Una maxi frode da oltre 26 milioni di euro, orchestrata attraverso un sistema di fatture false per lavori mai eseguiti nel settore edilizio, è stata scoperta dalla Guardia di Finanza di Treviso. L’operazione, condotta con un blitz simultaneo in diverse regioni italiane, ha coinvolto sei persone denunciate e 24 imprese distribuite in tutta Italia, tra cui diverse società con sede a Napoli e Parma.
Le indagini, partite dal Comando Provinciale di Treviso, hanno portato alla luce l’attività di quattro società “cartiere” create appositamente per emettere fatture fittizie. Queste entità, prive di mezzi, sedi operative e dipendenti, avevano come unico scopo quello di simulare operazioni economiche mai avvenute, consentendo a numerosi imprenditori di ridurre illecitamente le imposte da versare allo Stato.
Il meccanismo prevedeva la simulazione di lavori edili e la vendita fittizia di materiali, con un doppio vantaggio: ottenere crediti d’imposta e, in alcuni casi, accedere anche a finanziamenti pubblici non dovuti. Le somme pagate per queste operazioni fasulle venivano successivamente reindirizzate all’estero o redistribuite all’interno della rete criminale.

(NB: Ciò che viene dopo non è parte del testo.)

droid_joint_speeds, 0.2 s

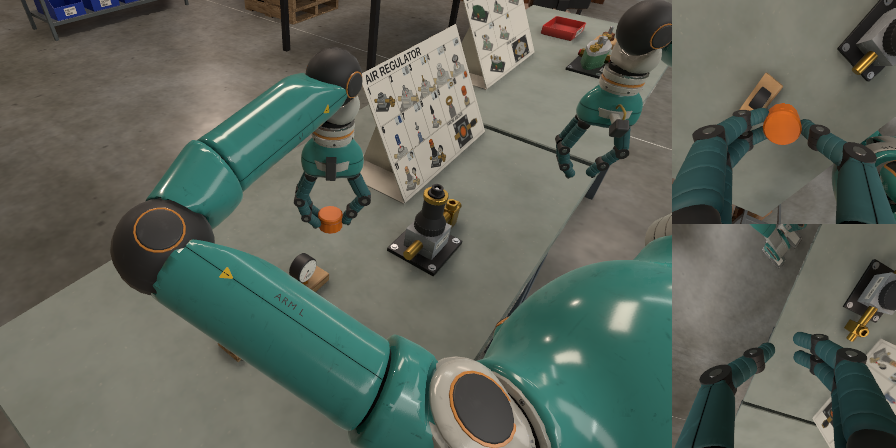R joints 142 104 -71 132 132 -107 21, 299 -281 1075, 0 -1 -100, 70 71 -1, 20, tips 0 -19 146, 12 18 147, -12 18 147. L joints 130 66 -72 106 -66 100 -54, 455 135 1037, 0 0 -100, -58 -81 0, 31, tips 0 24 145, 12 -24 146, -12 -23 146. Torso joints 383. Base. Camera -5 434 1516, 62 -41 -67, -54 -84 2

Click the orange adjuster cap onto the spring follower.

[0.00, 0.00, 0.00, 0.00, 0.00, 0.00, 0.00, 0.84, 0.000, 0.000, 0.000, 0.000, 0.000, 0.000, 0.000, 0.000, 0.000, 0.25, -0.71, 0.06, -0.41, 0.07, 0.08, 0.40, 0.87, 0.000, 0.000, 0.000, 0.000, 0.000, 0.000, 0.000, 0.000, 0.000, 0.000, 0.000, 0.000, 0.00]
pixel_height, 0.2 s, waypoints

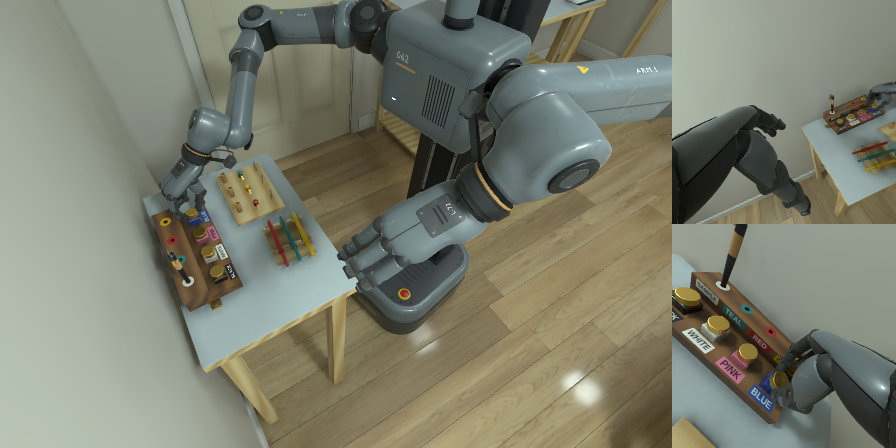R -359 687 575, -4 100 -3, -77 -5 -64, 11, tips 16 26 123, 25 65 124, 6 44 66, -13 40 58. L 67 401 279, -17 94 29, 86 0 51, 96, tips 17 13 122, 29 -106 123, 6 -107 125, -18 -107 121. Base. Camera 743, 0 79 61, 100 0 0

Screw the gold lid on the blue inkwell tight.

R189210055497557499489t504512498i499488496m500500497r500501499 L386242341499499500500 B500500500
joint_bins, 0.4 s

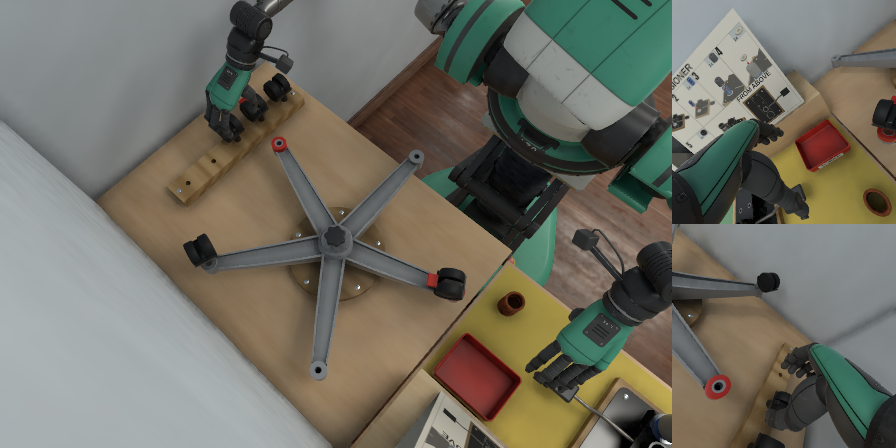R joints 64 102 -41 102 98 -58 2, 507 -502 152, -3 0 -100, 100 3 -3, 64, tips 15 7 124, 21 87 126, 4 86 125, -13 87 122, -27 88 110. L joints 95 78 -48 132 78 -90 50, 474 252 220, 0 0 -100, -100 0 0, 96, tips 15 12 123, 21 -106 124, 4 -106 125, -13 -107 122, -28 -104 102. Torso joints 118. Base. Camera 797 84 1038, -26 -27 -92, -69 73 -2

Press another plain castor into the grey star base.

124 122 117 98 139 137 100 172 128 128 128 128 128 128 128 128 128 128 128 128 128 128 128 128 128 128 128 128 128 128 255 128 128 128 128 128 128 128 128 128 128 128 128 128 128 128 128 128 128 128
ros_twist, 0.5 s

Le province coinvolte comprendono, oltre a Napoli e Parma, anche Treviso, Verona, Vicenza, Ferrara, Padova, Rovigo, Roma, e altre aree dell’Emilia-Romagna, Marche, Abruzzo e Puglia. Una delle società segnalate aveva ottenuto appalti pubblici per oltre 2,6 milioni di euro tra Veneto e Lombardia, e ora rischia l’esclusione dalle gare per due anni da parte dell’Autorità Nazionale Anticorruzione (ANAC).
L’Agenzia delle Entrate, messa al corrente dell’inchiesta, ha già chiuso le partite IVA delle imprese coinvolte per impedire ulteriori operazioni fraudolente. È stata inoltre sospesa una garanzia pubblica da 70.000 euro, concessa a una ditta sulla base di un fatturato falsificato.
Tra i reati ipotizzati: emissione e utilizzo di fatture per operazioni inesistenti e indebita percezione di fondi pubblici.
“L’intervento conferma l’importanza dell’azione di contrasto alla criminalità economico-finanziaria – sottolineano le Fiamme Gialle – soprattutto in un settore strategico come quello dell’edilizia, dove gli strumenti fiscali messi a disposizione dallo Stato devono essere tutelati da abusi e distorsioni”.
L’inchiesta, che ha richiesto un’approfondita analisi delle movimentazioni bancarie e riscontri documentali incrociati, è ancora in corso e potrebbero emergere ulteriori responsabilità e coinvolgimenti.